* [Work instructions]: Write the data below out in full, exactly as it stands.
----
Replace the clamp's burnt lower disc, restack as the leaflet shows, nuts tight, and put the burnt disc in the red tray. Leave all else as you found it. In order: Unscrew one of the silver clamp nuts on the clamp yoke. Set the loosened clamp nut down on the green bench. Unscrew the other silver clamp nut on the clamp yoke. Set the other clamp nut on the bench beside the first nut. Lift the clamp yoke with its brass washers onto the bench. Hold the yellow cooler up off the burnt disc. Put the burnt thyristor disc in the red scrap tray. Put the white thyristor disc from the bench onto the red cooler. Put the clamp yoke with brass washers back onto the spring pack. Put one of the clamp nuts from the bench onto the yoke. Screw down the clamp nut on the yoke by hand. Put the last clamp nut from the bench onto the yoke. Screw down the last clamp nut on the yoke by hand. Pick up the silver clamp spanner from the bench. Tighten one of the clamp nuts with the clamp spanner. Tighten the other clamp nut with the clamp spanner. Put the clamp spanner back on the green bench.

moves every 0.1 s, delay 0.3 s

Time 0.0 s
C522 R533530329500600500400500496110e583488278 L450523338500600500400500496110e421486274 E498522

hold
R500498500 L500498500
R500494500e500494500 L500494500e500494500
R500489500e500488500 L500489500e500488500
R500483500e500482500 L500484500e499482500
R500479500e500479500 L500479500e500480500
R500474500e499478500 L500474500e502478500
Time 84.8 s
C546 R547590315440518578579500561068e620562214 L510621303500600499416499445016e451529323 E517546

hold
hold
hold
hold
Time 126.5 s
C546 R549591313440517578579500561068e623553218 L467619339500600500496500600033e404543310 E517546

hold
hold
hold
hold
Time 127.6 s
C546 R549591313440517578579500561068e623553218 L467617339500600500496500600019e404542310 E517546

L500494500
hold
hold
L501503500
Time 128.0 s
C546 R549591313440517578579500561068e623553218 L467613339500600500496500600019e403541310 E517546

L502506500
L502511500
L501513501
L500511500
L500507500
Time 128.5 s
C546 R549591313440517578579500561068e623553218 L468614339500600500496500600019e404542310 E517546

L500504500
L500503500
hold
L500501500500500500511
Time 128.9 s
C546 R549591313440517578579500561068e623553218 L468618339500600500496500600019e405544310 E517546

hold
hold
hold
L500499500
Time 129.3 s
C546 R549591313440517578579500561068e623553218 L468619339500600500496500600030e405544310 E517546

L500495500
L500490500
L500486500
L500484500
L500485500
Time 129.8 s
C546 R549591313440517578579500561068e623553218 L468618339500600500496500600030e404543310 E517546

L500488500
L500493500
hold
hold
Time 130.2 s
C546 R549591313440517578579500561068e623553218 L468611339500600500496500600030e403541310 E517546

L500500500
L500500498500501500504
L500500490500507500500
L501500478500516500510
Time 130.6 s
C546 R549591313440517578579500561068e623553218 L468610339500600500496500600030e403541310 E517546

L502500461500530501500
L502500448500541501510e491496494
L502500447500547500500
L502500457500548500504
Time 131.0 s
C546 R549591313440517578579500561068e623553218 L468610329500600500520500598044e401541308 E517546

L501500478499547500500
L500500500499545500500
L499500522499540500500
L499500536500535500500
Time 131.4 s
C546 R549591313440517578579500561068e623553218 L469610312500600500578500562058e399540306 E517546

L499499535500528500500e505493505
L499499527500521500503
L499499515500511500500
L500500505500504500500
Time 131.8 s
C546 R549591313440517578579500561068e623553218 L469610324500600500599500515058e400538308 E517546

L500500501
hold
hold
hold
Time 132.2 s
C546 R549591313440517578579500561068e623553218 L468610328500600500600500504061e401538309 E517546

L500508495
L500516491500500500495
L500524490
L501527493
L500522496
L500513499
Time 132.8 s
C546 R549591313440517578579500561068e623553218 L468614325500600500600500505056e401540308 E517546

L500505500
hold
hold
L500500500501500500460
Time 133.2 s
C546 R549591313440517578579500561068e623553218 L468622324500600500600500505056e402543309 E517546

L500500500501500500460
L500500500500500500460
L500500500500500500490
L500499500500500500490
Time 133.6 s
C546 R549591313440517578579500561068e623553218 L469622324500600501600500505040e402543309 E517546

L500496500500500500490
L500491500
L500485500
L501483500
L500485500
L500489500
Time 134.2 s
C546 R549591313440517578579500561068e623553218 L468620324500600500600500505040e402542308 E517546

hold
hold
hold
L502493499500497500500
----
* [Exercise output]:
Replace the clamp's burnt lower disc, restack as the leaflet shows, nuts tight, and put the burnt disc in the red tray. Leave all else as you found it. In order: Unscrew one of the silver clamp nuts on the clamp yoke. Set the loosened clamp nut down on the green bench. Unscrew the other silver clamp nut on the clamp yoke. Set the other clamp nut on the bench beside the first nut. Lift the clamp yoke with its brass washers onto the bench. Hold the yellow cooler up off the burnt disc. Put the burnt thyristor disc in the red scrap tray. Put the white thyristor disc from the bench onto the red cooler. Put the clamp yoke with brass washers back onto the spring pack. Put one of the clamp nuts from the bench onto the yoke. Screw down the clamp nut on the yoke by hand. Put the last clamp nut from the bench onto the yoke. Screw down the last clamp nut on the yoke by hand. Pick up the silver clamp spanner from the bench. Tighten one of the clamp nuts with the clamp spanner. Tighten the other clamp nut with the clamp spanner. Put the clamp spanner back on the green bench.

moves every 0.1 s, delay 0.3 s

Time 0.0 s
C522 R533530329500600500400500496110e583488278 L450523338500600500400500496110e421486274 E498522

hold
R500498500 L500498500
R500494500e500494500 L500494500e500494500
R500489500e500488500 L500489500e500488500
R500483500e500482500 L500484500e499482500
R500479500e500479500 L500479500e500480500
R500474500e499478500 L500474500e502478500
Time 84.8 s
C546 R547590315440518578579500561068e620562214 L510621303500600499416499445016e451529323 E517546

hold
hold
hold
hold
Time 126.5 s
C546 R549591313440517578579500561068e623553218 L467619339500600500496500600033e404543310 E517546

hold
hold
hold
hold
Time 127.6 s
C546 R549591313440517578579500561068e623553218 L467617339500600500496500600019e404542310 E517546

L500494500
hold
hold
L501503500
Time 128.0 s
C546 R549591313440517578579500561068e623553218 L467613339500600500496500600019e403541310 E517546

L502506500
L502511500
L501513501
L500511500
L500507500
Time 128.5 s
C546 R549591313440517578579500561068e623553218 L468614339500600500496500600019e404542310 E517546

L500504500
L500503500
hold
L500501500500500500511
Time 128.9 s
C546 R549591313440517578579500561068e623553218 L468618339500600500496500600019e405544310 E517546

hold
hold
hold
L500499500
Time 129.3 s
C546 R549591313440517578579500561068e623553218 L468619339500600500496500600030e405544310 E517546

L500495500
L500490500
L500486500
L500484500
L500485500
Time 129.8 s
C546 R549591313440517578579500561068e623553218 L468618339500600500496500600030e404543310 E517546

L500488500
L500493500
hold
hold
Time 130.2 s
C546 R549591313440517578579500561068e623553218 L468611339500600500496500600030e403541310 E517546

L500500500
L500500498500501500504
L500500490500507500500
L501500478500516500510
Time 130.6 s
C546 R549591313440517578579500561068e623553218 L468610339500600500496500600030e403541310 E517546

L502500461500530501500
L502500448500541501510e491496494
L502500447500547500500
L502500457500548500504
Time 131.0 s
C546 R549591313440517578579500561068e623553218 L468610329500600500520500598044e401541308 E517546

L501500478499547500500
L500500500499545500500
L499500522499540500500
L499500536500535500500
Time 131.4 s
C546 R549591313440517578579500561068e623553218 L469610312500600500578500562058e399540306 E517546

L499499535500528500500e505493505
L499499527500521500503
L499499515500511500500
L500500505500504500500
Time 131.8 s
C546 R549591313440517578579500561068e623553218 L469610324500600500599500515058e400538308 E517546

L500500501
hold
hold
hold
Time 132.2 s
C546 R549591313440517578579500561068e623553218 L468610328500600500600500504061e401538309 E517546

L500508495
L500516491500500500495
L500524490
L501527493
L500522496
L500513499
Time 132.8 s
C546 R549591313440517578579500561068e623553218 L468614325500600500600500505056e401540308 E517546

L500505500
hold
hold
L500500500501500500460
Time 133.2 s
C546 R549591313440517578579500561068e623553218 L468622324500600500600500505056e402543309 E517546

L500500500501500500460
L500500500500500500460
L500500500500500500490
L500499500500500500490
Time 133.6 s
C546 R549591313440517578579500561068e623553218 L469622324500600501600500505040e402543309 E517546

L500496500500500500490
L500491500
L500485500
L501483500
L500485500
L500489500
Time 134.2 s
C546 R549591313440517578579500561068e623553218 L468620324500600500600500505040e402542308 E517546

hold
hold
hold
L502493499500497500500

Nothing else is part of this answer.